I love this drink it is so good! It has very low calories and it makes a big serving. It gives you a few servings of your fruits and vegtables too! It brings the right flavor to my dinner when I dont want to drink water:)
Oh and if your worried about the spinach, you cant even tell it is in there. The fruit overpowers the flavor so you cant taste it:)
Tuesday, March 15, 2011
Worst mom ever!
So since the day Kadence was born she has been in my bed. It made things so easy. She slept through the night, it made feeding her easy, I wasnt constantly checking if she was breathing. I felt safer having her beside me and could sleep soundly knowing she was alive. As time went on, I got used to sleeping with her and she got used to sleeping with me. For me there wasnt any reason to kick her to her own bed yet. Seth worked graves so he wasnt in the bed. I just wanted my baby close to me.
Well for a few months I have tried getting Kadence to sleep by herself. I would put her to sleep and either put her in her bed or put her on Seths side of the bed. She would only sleep an hour before she would wake up and want me. So I did what I thought I could never do... I let her cry. I do not believe in the cry-it-out method at all. I think it is mean and cruel. No baby should have to cry and not know why their parents arent coming to save them. I felt like the worst mom in the world. Unfortunately it was time. Kadence has started sprawling and getting restless. She is getting to big to sleep with.
So 3 days ago, against my beliefs, I put Kadence into her crib and let her cry. She cried for 20 minutes and the whole time was yelling "mama" and trying to climb out. It was the sadest thing I have ever seen. It felt like she thought she was being punished for something. That I had abandoned her or something. After she finally stopped crying, she slumped in a corner and put her blanket over her head. I couldnt believe what I did. After I got into bed, she woke up every hour sometimes crying, sometime whining, and I had to ignore her. She slept all night by herself and it wasnt that bad. After the 20 minutes of crying she hardly cried. It was a rough night. Neither one of us slept much.
Night #2- I put Kadence in her crib and she didnt cry at all. She whined a little bit and was dramatic. She slumped in a corner again and put her blanket over her head. Then her knelt on the floor and put her face straight down. he did this whole poor, poor pitiful me act. But she didnt cry. I went to bed and she woke a 3-4 times and stood up, looked at me, then fell right back to sleep. This night was better.
Night #3-I put her down and she didnt make a sound. She didnt try to stand up or reach for me. She just laid there and fell asleep. Then she only woke up twice that I knew of. And as far as I could tell she just rolled over and went back to sleep. This night was the best and what I am hoping lasts. If she could just lay down and go to sleep every night I would be so happy.

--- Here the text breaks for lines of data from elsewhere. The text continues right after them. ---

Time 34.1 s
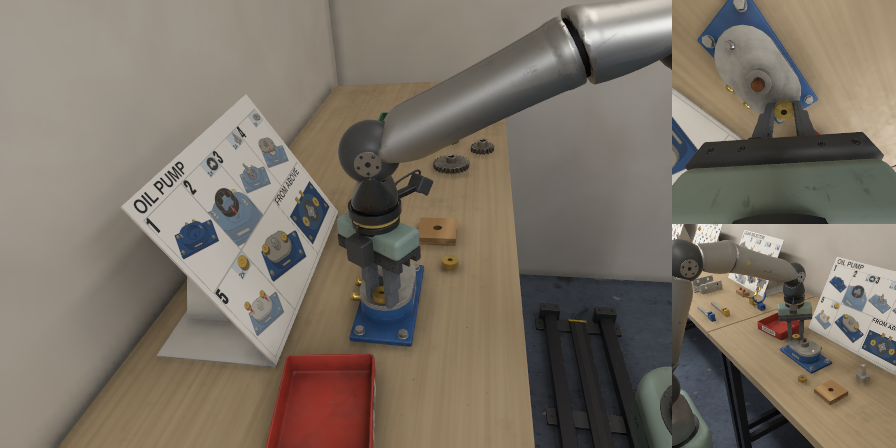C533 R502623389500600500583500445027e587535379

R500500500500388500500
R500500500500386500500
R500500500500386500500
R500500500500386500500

Today it was her nap time. I was still taking naps with her cause I want her to know that I still loved sleeping with her, but she wouldnt fall asleep. So after about 20 mins and restlessness I put her in her crib. She protested for a sec then just laid her head down and passed out. It was so nice.
I hated letting her cry but I am so thankful that it only lasted 1 night. I dont know if I could have dealt with the crying again. I dont believe in crying-it-out but it seemed to work for Kadence. I felt like the worst mom ever but Kadence is sleeping by herself and if only took 1 day:)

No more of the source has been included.